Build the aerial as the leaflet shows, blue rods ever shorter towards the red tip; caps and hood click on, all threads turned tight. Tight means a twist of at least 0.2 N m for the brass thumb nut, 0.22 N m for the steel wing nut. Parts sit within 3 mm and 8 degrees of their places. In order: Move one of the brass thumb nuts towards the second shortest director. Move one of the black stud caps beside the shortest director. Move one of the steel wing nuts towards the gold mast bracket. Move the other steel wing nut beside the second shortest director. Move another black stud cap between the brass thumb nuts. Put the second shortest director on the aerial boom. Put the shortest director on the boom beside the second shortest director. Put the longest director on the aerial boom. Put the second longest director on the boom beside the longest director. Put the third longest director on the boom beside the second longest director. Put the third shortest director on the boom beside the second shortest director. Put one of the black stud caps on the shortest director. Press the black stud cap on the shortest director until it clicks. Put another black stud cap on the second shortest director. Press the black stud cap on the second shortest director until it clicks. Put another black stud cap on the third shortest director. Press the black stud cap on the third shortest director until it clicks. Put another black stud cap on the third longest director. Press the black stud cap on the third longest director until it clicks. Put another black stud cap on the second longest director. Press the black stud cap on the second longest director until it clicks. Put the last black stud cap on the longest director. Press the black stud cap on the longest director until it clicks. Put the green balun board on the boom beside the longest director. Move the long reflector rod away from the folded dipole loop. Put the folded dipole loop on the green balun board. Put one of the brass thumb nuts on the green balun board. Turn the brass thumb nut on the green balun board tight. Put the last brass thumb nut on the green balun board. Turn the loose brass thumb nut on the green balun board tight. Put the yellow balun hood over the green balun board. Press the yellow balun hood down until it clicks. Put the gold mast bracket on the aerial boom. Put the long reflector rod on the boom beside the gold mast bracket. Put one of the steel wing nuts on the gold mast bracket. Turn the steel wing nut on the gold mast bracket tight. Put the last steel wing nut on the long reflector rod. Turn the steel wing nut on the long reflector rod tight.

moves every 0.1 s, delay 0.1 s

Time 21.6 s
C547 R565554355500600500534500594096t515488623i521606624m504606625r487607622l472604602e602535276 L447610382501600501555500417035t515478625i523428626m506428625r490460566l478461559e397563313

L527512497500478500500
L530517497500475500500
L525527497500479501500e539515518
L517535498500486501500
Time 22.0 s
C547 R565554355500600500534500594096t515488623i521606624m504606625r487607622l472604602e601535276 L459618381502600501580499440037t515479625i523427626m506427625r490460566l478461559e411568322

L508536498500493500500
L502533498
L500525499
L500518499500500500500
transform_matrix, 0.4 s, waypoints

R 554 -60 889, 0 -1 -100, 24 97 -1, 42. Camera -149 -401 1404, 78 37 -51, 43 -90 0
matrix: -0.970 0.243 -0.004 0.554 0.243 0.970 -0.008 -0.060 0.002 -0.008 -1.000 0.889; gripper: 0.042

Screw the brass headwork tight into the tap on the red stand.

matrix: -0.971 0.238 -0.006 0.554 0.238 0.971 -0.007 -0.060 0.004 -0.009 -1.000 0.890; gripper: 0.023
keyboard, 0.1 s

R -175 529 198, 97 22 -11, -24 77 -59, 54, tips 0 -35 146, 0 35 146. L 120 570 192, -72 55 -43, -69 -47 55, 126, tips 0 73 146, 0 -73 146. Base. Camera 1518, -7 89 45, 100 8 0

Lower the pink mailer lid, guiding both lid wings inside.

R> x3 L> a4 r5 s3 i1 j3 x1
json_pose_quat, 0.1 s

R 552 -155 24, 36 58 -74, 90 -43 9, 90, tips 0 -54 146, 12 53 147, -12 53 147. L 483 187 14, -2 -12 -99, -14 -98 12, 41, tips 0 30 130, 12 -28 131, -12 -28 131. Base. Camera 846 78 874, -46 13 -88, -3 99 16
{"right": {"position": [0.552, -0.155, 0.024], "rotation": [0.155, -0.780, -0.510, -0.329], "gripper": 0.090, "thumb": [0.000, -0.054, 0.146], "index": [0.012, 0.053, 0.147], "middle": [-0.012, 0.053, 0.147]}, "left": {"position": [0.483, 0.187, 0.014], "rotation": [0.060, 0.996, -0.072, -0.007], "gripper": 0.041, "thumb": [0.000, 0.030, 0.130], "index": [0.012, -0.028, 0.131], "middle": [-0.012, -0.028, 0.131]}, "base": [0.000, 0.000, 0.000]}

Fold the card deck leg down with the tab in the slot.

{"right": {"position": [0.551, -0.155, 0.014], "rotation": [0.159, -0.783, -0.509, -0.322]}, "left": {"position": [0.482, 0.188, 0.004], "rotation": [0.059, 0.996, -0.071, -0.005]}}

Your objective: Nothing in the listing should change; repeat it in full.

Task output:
Build the aerial as the leaflet shows, blue rods ever shorter towards the red tip; caps and hood click on, all threads turned tight. Tight means a twist of at least 0.2 N m for the brass thumb nut, 0.22 N m for the steel wing nut. Parts sit within 3 mm and 8 degrees of their places. In order: Move one of the brass thumb nuts towards the second shortest director. Move one of the black stud caps beside the shortest director. Move one of the steel wing nuts towards the gold mast bracket. Move the other steel wing nut beside the second shortest director. Move another black stud cap between the brass thumb nuts. Put the second shortest director on the aerial boom. Put the shortest director on the boom beside the second shortest director. Put the longest director on the aerial boom. Put the second longest director on the boom beside the longest director. Put the third longest director on the boom beside the second longest director. Put the third shortest director on the boom beside the second shortest director. Put one of the black stud caps on the shortest director. Press the black stud cap on the shortest director until it clicks. Put another black stud cap on the second shortest director. Press the black stud cap on the second shortest director until it clicks. Put another black stud cap on the third shortest director. Press the black stud cap on the third shortest director until it clicks. Put another black stud cap on the third longest director. Press the black stud cap on the third longest director until it clicks. Put another black stud cap on the second longest director. Press the black stud cap on the second longest director until it clicks. Put the last black stud cap on the longest director. Press the black stud cap on the longest director until it clicks. Put the green balun board on the boom beside the longest director. Move the long reflector rod away from the folded dipole loop. Put the folded dipole loop on the green balun board. Put one of the brass thumb nuts on the green balun board. Turn the brass thumb nut on the green balun board tight. Put the last brass thumb nut on the green balun board. Turn the loose brass thumb nut on the green balun board tight. Put the yellow balun hood over the green balun board. Press the yellow balun hood down until it clicks. Put the gold mast bracket on the aerial boom. Put the long reflector rod on the boom beside the gold mast bracket. Put one of the steel wing nuts on the gold mast bracket. Turn the steel wing nut on the gold mast bracket tight. Put the last steel wing nut on the long reflector rod. Turn the steel wing nut on the long reflector rod tight.

moves every 0.1 s, delay 0.1 s

Time 21.6 s
C547 R565554355500600500534500594096t515488623i521606624m504606625r487607622l472604602e602535276 L447610382501600501555500417035t515478625i523428626m506428625r490460566l478461559e397563313

L527512497500478500500
L530517497500475500500
L525527497500479501500e539515518
L517535498500486501500
Time 22.0 s
C547 R565554355500600500534500594096t515488623i521606624m504606625r487607622l472604602e601535276 L459618381502600501580499440037t515479625i523427626m506427625r490460566l478461559e411568322

L508536498500493500500
L502533498
L500525499
L500518499500500500500
transform_matrix, 0.4 s, waypoints

R 554 -60 889, 0 -1 -100, 24 97 -1, 42. Camera -149 -401 1404, 78 37 -51, 43 -90 0
matrix: -0.970 0.243 -0.004 0.554 0.243 0.970 -0.008 -0.060 0.002 -0.008 -1.000 0.889; gripper: 0.042

Screw the brass headwork tight into the tap on the red stand.

matrix: -0.971 0.238 -0.006 0.554 0.238 0.971 -0.007 -0.060 0.004 -0.009 -1.000 0.890; gripper: 0.023
keyboard, 0.1 s

R -175 529 198, 97 22 -11, -24 77 -59, 54, tips 0 -35 146, 0 35 146. L 120 570 192, -72 55 -43, -69 -47 55, 126, tips 0 73 146, 0 -73 146. Base. Camera 1518, -7 89 45, 100 8 0

Lower the pink mailer lid, guiding both lid wings inside.

R> x3 L> a4 r5 s3 i1 j3 x1
json_pose_quat, 0.1 s

R 552 -155 24, 36 58 -74, 90 -43 9, 90, tips 0 -54 146, 12 53 147, -12 53 147. L 483 187 14, -2 -12 -99, -14 -98 12, 41, tips 0 30 130, 12 -28 131, -12 -28 131. Base. Camera 846 78 874, -46 13 -88, -3 99 16
{"right": {"position": [0.552, -0.155, 0.024], "rotation": [0.155, -0.780, -0.510, -0.329], "gripper": 0.090, "thumb": [0.000, -0.054, 0.146], "index": [0.012, 0.053, 0.147], "middle": [-0.012, 0.053, 0.147]}, "left": {"position": [0.483, 0.187, 0.014], "rotation": [0.060, 0.996, -0.072, -0.007], "gripper": 0.041, "thumb": [0.000, 0.030, 0.130], "index": [0.012, -0.028, 0.131], "middle": [-0.012, -0.028, 0.131]}, "base": [0.000, 0.000, 0.000]}

Fold the card deck leg down with the tab in the slot.

{"right": {"position": [0.551, -0.155, 0.014], "rotation": [0.159, -0.783, -0.509, -0.322]}, "left": {"position": [0.482, 0.188, 0.004], "rotation": [0.059, 0.996, -0.071, -0.005]}}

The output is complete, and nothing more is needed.